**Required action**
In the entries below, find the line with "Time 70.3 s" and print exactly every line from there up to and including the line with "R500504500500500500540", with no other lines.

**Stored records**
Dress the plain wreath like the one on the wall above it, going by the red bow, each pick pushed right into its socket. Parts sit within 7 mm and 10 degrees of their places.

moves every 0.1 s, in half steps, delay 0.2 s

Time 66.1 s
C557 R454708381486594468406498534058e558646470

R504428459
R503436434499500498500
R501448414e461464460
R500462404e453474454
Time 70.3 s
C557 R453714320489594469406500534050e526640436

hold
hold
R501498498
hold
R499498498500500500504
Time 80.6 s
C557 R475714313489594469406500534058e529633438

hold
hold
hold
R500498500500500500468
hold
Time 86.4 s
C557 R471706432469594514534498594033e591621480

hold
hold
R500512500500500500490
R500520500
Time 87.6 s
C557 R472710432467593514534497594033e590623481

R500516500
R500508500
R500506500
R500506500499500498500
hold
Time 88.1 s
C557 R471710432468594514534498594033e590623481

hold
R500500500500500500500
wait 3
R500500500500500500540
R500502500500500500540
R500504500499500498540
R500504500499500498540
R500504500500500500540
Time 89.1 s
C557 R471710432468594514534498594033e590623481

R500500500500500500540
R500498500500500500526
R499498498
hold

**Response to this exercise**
Time 70.3 s
C557 R453714320489594469406500534050e526640436

hold
hold
R501498498
hold
R499498498500500500504
Time 80.6 s
C557 R475714313489594469406500534058e529633438

hold
hold
hold
R500498500500500500468
hold
Time 86.4 s
C557 R471706432469594514534498594033e591621480

hold
hold
R500512500500500500490
R500520500
Time 87.6 s
C557 R472710432467593514534497594033e590623481

R500516500
R500508500
R500506500
R500506500499500498500
hold
Time 88.1 s
C557 R471710432468594514534498594033e590623481

hold
R500500500500500500500
wait 3
R500500500500500500540
R500502500500500500540
R500504500499500498540
R500504500499500498540
R500504500500500500540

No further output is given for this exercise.